For those who are interested in such things, I append detailed returns of the fictitious U.S. Presidential election of 1864 and Confederate Presidential election of 1867. The returns of the U.S. election in particular seem to require some further explanation. The two-party system was not so well established in the 1860s as now, as witness the four-cornered electoral struggle of 1860. Starting a new party and hoping for success was perfectly possible; the Republicans, indeed, had run their first national ticket as recently as 1856. In a country stunned by defeat, as the U.S. was here, new movements would naturally arise.
I might also note that, before I worked out the final tally, I did not know myself who was going to win this election. State-by-state returns were determined as follows: McClellan, the most conservative candidate, was given a percentage equal to half the total Bell and Breckinridge received in each state in the real election of 1860. In states where they had not appeared on the ballot, he was assigned a small, arbitrary percentage. The exception here is his home state of New Jersey, which seems reasonable, as he carried it in the real 1864 election (one of the two states, Kentucky being the other, which he did carry) and later served as its governor.
Lincoln and Fremont are considered to have split a vote percentage equal to the average of Lincoln’s 1860 and 1864 actual percentages. This method was designed to reduce the Republican total from what it actually was in 1864 with the war almost won, and in most states worked well. In Pennsylvania, however, where Lincoln’s actual percentage increased from 1860 to 1864, I reduced the percentage to be divided between Lincoln and Fremont.
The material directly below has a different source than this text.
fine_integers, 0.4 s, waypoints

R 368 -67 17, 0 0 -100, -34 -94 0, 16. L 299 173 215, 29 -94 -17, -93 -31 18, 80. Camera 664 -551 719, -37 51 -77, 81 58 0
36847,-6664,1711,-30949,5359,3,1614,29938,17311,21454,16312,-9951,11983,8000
Fremont’s share of the total Republican vote varies by how “radical” I judged the Republicans of each state to be: he scores better in Kansas and New England than in the Midwest.
Horatio Seymour got whatever percentage was left in each state. The percentages for all candidates were turned into popular vote figures by using actual 1864 vote totals. While The Guns of the South is, of course, a work of fiction in every respect, I think these imaginary returns do reflect the confused political situation that would surely have existed in a United States that lost the Civil War.